The fact that the protesters – both women and men – have made it clear that they reject the new leadership of the military council is an encouraging sign. The council’s head, General Abdel Fattah al-Burhan, and his deputy, Mohamed Hamdan Dagalo (also known as Hemeti) are both responsible for countless war crimes and crimes against humanity committed by forces under their command in Darfur and in South Sudan. Whatever attempts are made abroad to whitewash their track record will likely fail to take any effect at home.

Meanwhile, there has also been a push for much introspection within the protest movement about societal oppression. Women at the sit-in have organised marches to demand that men actively challenge the culture of sexual harassment that has left women feeling unsafe within protest spaces. Calls by the Sudanese Professionals Association on women protesters to lead cleaning activities have also been sharply rejected and criticised.

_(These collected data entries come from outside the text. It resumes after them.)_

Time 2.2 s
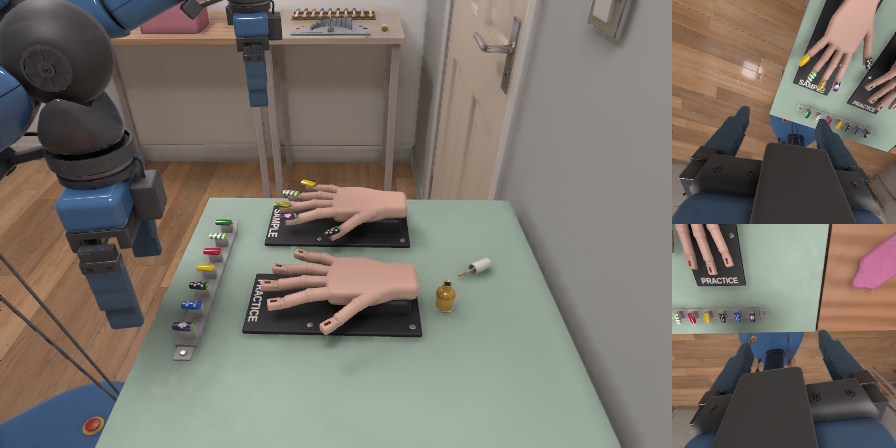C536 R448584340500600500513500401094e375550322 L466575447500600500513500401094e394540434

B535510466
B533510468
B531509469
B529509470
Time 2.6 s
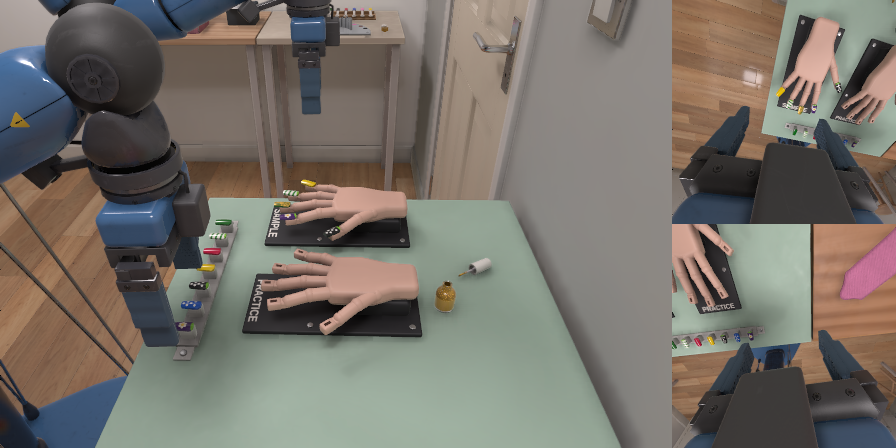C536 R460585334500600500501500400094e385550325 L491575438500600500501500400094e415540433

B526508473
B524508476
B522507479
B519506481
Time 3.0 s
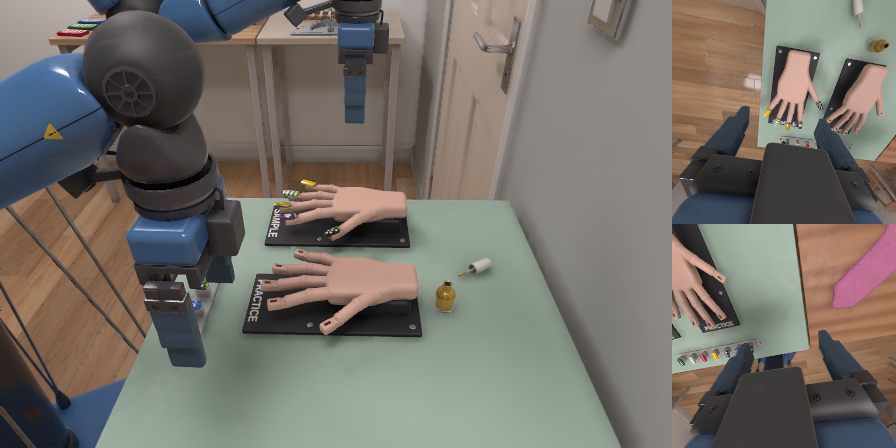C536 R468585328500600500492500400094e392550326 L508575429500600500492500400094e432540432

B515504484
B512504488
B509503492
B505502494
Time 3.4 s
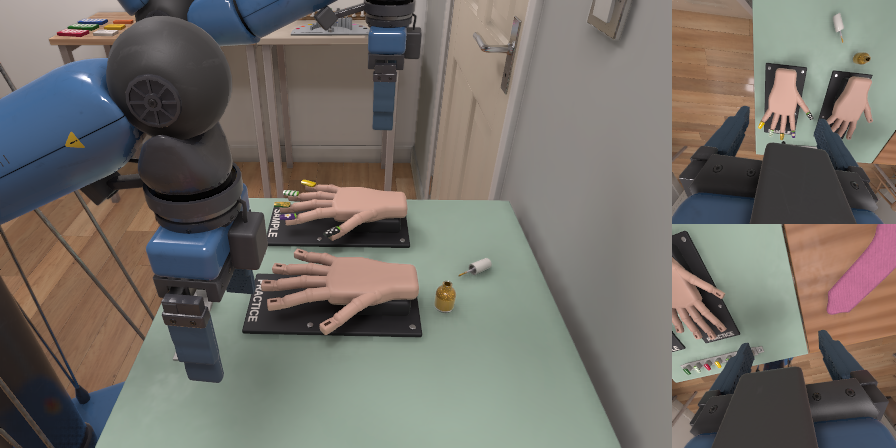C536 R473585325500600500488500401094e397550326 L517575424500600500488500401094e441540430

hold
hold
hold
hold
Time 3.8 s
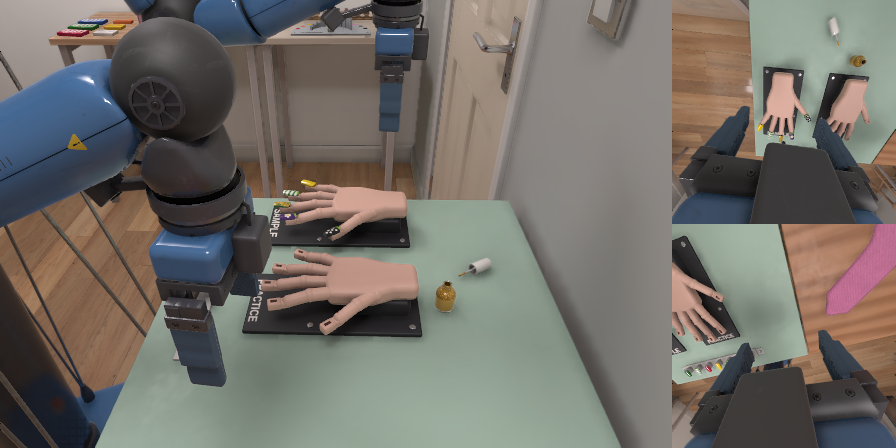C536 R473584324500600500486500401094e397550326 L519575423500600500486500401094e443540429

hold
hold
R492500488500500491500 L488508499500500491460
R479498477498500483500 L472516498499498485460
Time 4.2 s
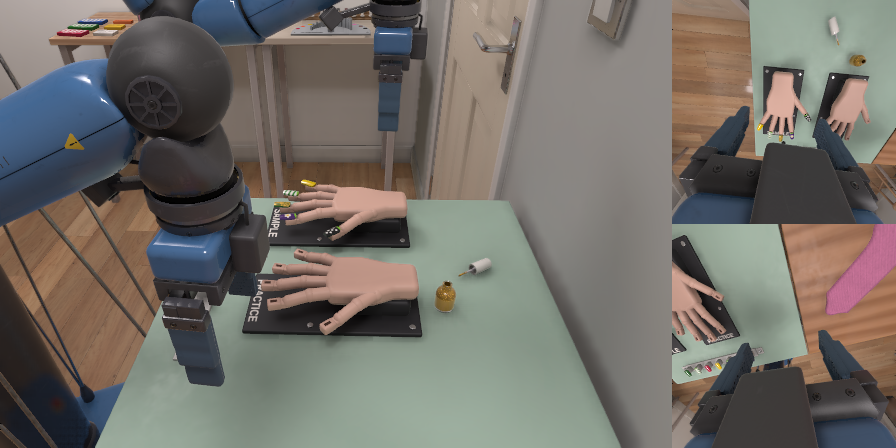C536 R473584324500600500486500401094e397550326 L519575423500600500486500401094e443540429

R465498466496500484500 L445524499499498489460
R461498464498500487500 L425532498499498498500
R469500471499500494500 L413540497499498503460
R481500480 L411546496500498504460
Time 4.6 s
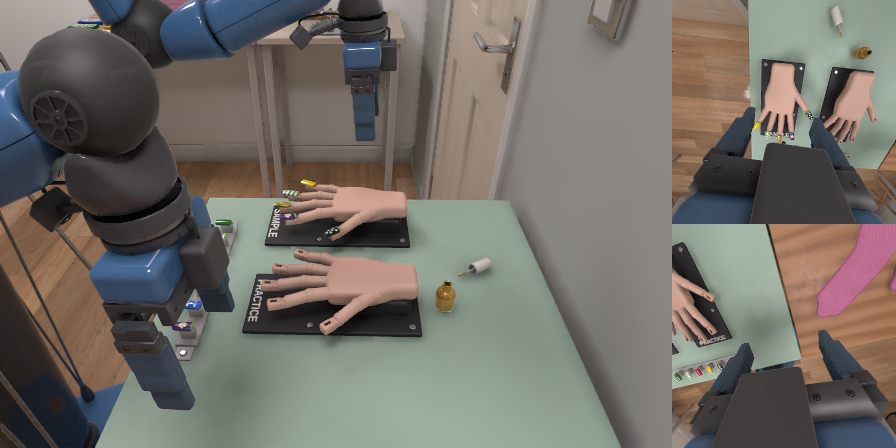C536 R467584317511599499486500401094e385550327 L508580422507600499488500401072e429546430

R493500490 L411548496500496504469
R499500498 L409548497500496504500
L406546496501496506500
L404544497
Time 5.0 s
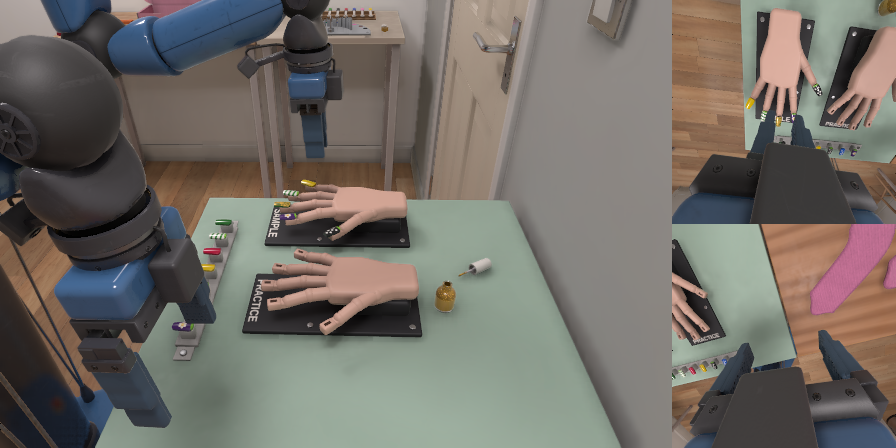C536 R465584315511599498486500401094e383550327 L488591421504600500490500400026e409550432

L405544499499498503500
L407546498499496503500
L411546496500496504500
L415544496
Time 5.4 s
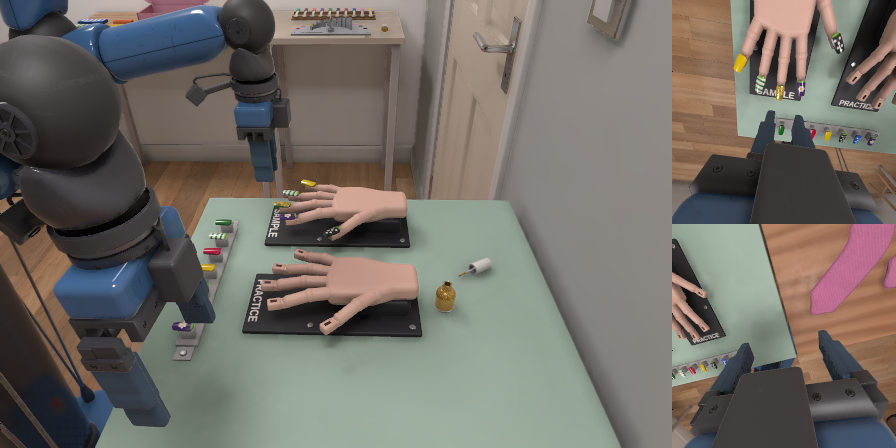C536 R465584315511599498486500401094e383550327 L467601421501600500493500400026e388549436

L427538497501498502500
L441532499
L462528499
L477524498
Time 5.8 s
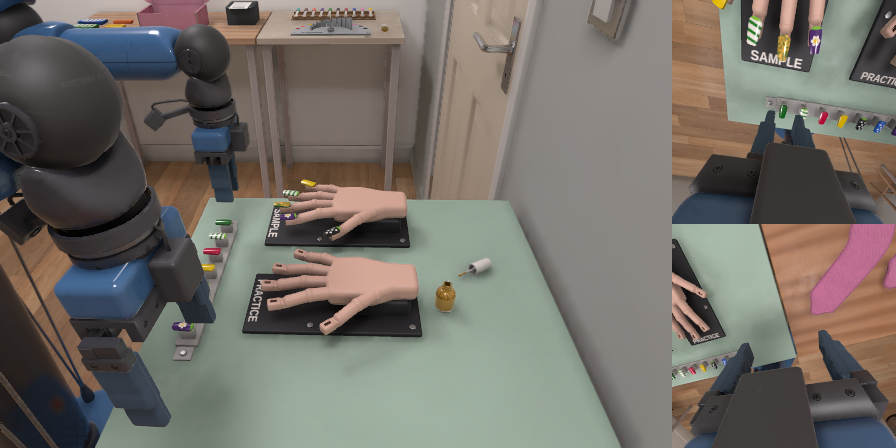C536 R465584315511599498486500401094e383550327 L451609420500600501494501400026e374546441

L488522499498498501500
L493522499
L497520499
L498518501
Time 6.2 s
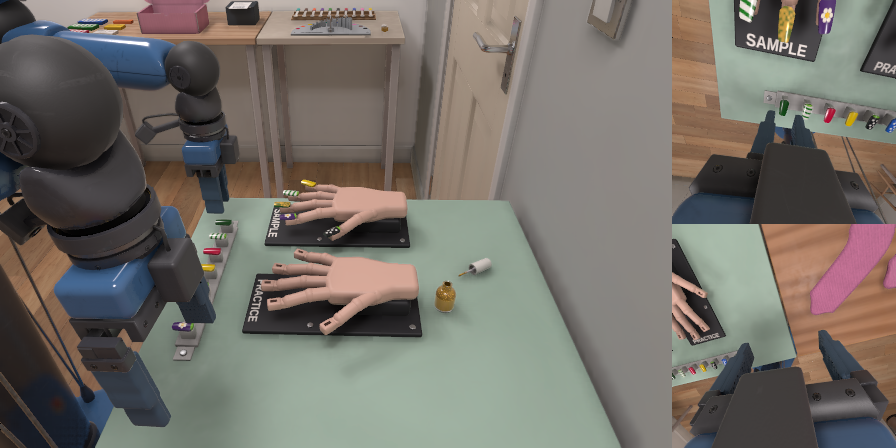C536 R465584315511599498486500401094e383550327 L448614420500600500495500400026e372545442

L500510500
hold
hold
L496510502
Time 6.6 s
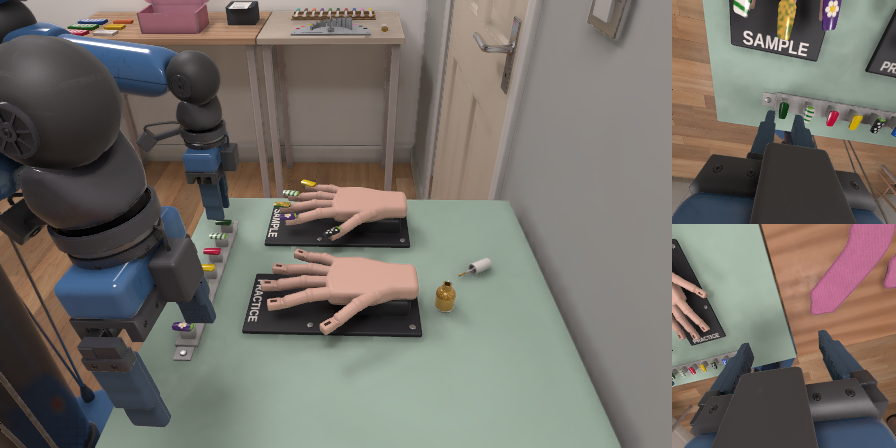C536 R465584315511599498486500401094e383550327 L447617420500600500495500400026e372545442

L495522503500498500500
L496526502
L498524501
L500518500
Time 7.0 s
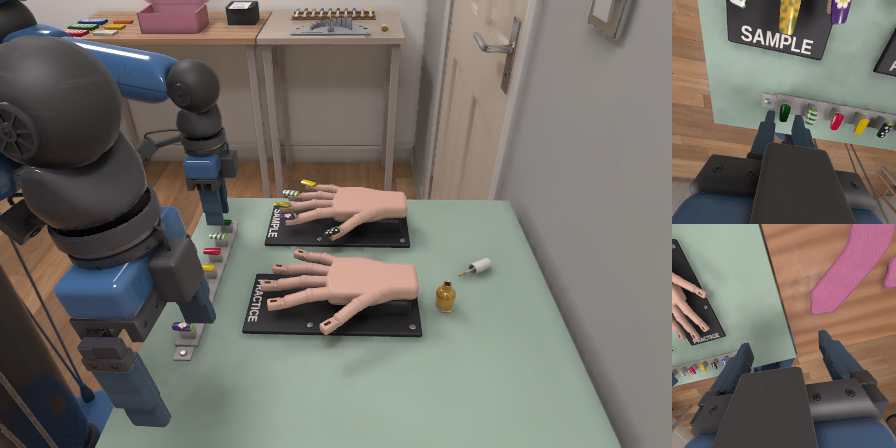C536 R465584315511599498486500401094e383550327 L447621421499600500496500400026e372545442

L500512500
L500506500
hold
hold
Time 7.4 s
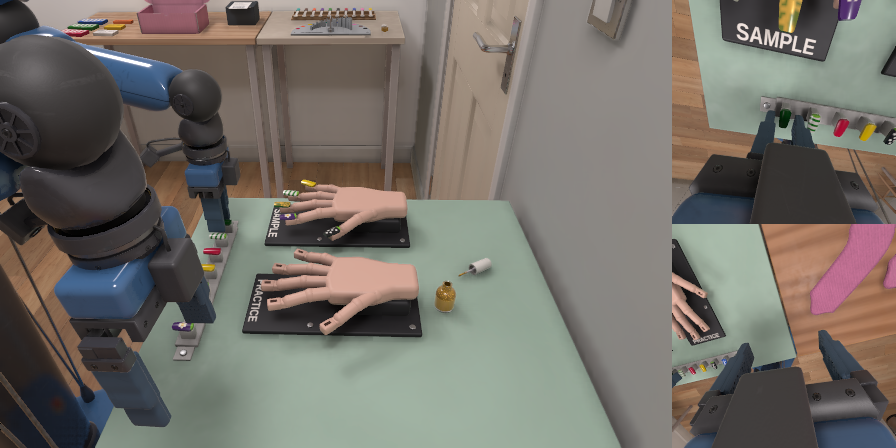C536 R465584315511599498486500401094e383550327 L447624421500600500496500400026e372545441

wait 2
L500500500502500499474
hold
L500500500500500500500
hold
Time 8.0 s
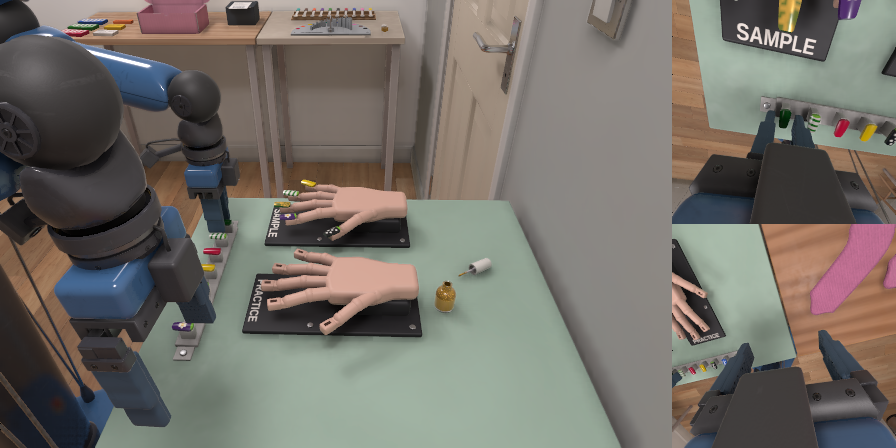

In many ways, the sit-in is increasingly becoming a microcosm of the kind of society that young people are yearning to build, one in which the social change they seek becomes a political reality.

The young women we spoke to all told us that there is plenty of reason for hope, but that this revolution, which has been decades in the making, has only just begun.

A group of Sudanese women taking part in a protest against the military government on April 26, 2019, in Khartoum, Sudan [Getty/Fredrik Lerneryd]
A group of Sudanese women taking part in a protest against the military government on April 26, 2019, in Khartoum, Sudan [Getty/Fredrik Lerneryd]

The views expressed in this article are the authors’ own and do not necessarily reflect Al Jazeera’s editorial stance.